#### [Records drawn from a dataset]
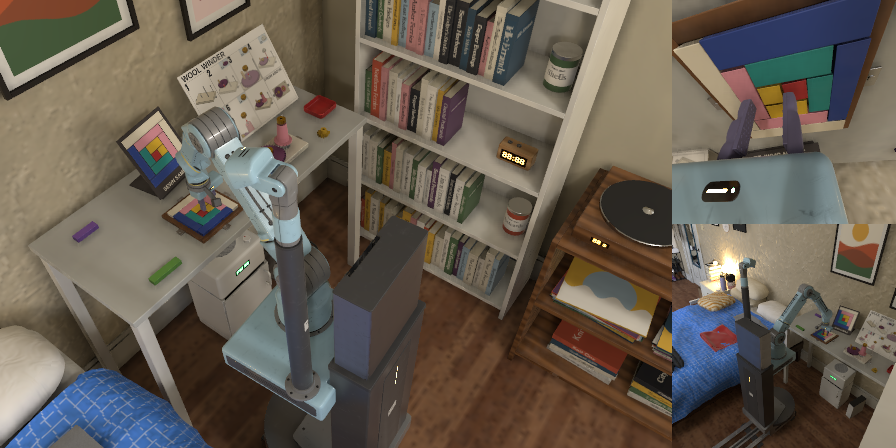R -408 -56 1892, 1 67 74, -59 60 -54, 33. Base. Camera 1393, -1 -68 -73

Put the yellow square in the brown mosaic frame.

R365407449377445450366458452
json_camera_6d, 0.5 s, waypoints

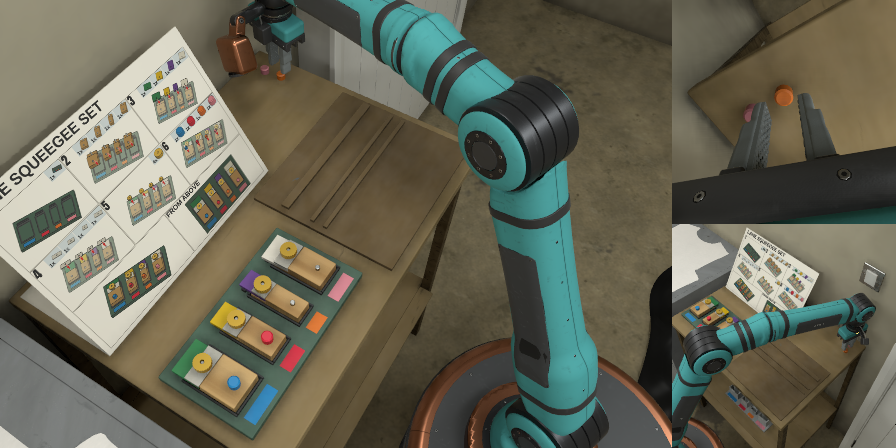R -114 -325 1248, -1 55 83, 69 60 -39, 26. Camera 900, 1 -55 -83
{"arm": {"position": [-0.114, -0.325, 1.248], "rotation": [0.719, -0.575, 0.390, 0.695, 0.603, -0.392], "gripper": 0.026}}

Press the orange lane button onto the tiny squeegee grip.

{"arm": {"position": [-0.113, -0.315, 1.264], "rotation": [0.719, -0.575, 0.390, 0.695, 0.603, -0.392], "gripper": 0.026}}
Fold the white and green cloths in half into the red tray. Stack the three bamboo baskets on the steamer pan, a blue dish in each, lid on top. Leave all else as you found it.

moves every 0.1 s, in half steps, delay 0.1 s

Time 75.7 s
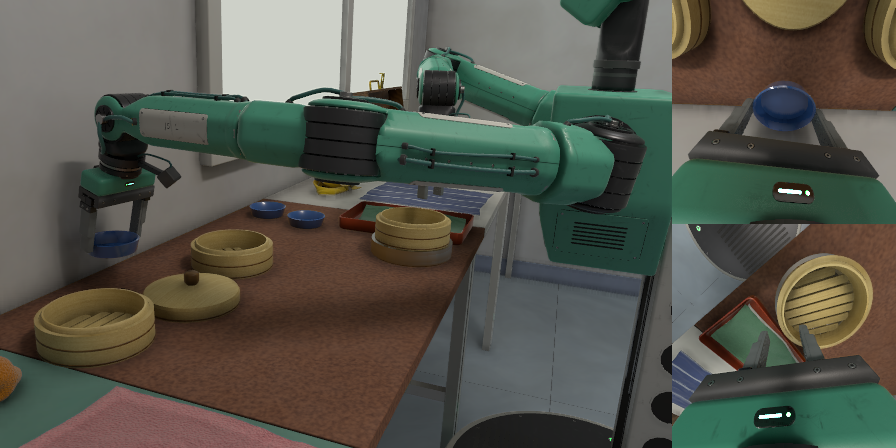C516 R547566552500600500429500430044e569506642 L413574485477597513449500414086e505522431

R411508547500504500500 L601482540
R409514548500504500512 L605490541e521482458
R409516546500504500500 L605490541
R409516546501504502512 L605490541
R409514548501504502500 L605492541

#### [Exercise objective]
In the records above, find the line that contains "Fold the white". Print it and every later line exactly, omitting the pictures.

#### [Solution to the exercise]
Fold the white and green cloths in half into the red tray. Stack the three bamboo baskets on the steamer pan, a blue dish in each, lid on top. Leave all else as you found it.

moves every 0.1 s, in half steps, delay 0.1 s

Time 75.7 s
C516 R547566552500600500429500430044e569506642 L413574485477597513449500414086e505522431

R411508547500504500500 L601482540
R409514548500504500512 L605490541e521482458
R409516546500504500500 L605490541
R409516546501504502512 L605490541
R409514548501504502500 L605492541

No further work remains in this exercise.